Developers are thus diligent about separating their markup and their stylesheets. And nothing prevents me from taking a webpage on some website, applying a custom stylesheet and consuming the content the way I want.

As basic as those concepts have become, there is still a domain where progress is still extremely slow and where the aforementioned now commonly accepted concepts are foreign: EDITORS. The same recipes are being applied over and over again, and save for some graphical refreshing brought by the New Kid On The Block ™ (think SublimeText, TextMate, Chocolat and all those fancy-pants graphical editor that bring nothing but a handful of smart-aleck keyboard shortcuts to the same ol' same ol').

For some reason, the file that I see when I look at my editor is still a perfect 1-1 mapping for the bits stored on the disk. It's still the same series of bytes that I will send on the wire when I finally decide to push that code on some remote repository. It's still the same arrangement of symbols a bunch of colleagues have potentially messed with to my utter dismay.

Things you might have thought or overheard at work

" Ain't that the worst, what kind of moron uses 8-space indentation???? :/ "

" I hate it when the parens are on the same line… "

" Dammit, too much commenting is WORSE than no commenting, where's the code? "

" That commit message has the WORST formatting ever, FUCK THIS SHIT"

In an ideal world, none of the aforementioned quotes would even be relevant. I see no reason why you would have to suffer because some indentation is not right or because the code is littered with superfluous and non-sensical notes, fixmes and comments.

How to remedy the issue

I think a good way to solve most of those issues and usher a new era in the way we produce the code who earns us a living is to apply the same sane principles that our brains puts at work when it makes us appreciate sounds or images, taste flavours and so on: apply transformations. Programmers are supposed to be good at that. That's our thing.

So what kind of transformation are we talking about here?

Simple:

The representation (i.e. the content)

The editor doesn't store the file itself. Instead it stores some AST-like representation of the source code. Something like XML, JSON, whatever neutral, non-opinionated and easily-diffable representation of a tree you can think of. That's the content. That's what git cares about. That's what you share with your colleagues.

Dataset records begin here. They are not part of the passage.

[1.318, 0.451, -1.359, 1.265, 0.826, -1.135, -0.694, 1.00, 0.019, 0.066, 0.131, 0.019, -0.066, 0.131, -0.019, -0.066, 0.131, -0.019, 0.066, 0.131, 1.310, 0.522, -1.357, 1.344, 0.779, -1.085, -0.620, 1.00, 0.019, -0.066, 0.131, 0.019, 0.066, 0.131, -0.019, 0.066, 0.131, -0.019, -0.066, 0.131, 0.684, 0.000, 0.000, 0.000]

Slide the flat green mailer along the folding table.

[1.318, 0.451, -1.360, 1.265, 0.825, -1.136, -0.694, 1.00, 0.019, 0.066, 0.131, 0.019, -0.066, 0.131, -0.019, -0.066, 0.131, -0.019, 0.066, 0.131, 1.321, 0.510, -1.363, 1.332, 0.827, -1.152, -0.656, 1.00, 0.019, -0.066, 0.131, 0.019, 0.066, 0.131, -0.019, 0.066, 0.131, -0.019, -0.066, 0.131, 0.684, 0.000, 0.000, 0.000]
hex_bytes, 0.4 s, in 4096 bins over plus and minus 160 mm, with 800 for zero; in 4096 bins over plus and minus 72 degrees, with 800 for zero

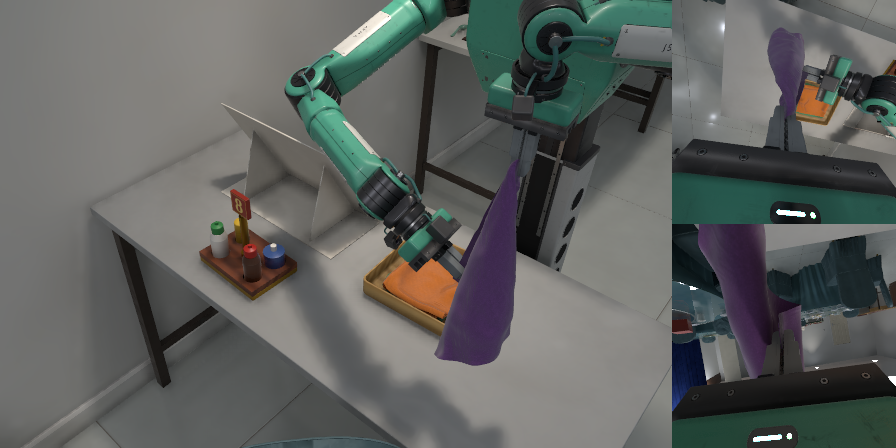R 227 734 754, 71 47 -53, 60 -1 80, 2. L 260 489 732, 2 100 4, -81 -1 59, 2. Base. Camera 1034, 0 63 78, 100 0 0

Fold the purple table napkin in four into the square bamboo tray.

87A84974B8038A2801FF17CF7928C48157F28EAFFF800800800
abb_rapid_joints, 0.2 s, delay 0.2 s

The transformation (i.e. a function)

This representation then goes through a transformation (think of the eardrum applying a transformation of the sound wave and transmitting it to the brain for processing). This transformation is defined through a series of user-defined "stylesheets". Those stylesheets define all the graphical fine-tuning that a user might want to apply to the "AST" such as:

  • Transform {} into do…end when relevant and add a newline
  • Add two linefeeds between each method
  • Display all the comments I marked as @personal in the previous commit and who were as such never added to the AST-like representation.
  • no-comments, remove all comments from other developers (this is a toggle that can be activated by context, be it for the whole file, a method, a block, a line, etc.)
  • Indent everything with one soft tab

i.e. make that representation look how I want it to look like, not some watered-down, soft style that satisfies no one but doesn't rub anyone the wrong way either.

The coding (i.e. a better experience)

Your code looks awesome. No one ever complains about differences in subjective opinions, the representation backing the file is easier to diff (not so sure about that one, but I guess). Hell you can even have => being replaced by → if you want to, you're the bawss.

The issues

"But how are we supposed to interact with other editors"

Frankly, I don't know. Either we have some gofmt-style kind of tool per language to produce a commonly accepted style guide per file when interfacing with other people or each editor implements an interface to that system. I mostly don't care anyway, I know for a fact that the system will most likely never change and just wanted to get those thoughts in writing.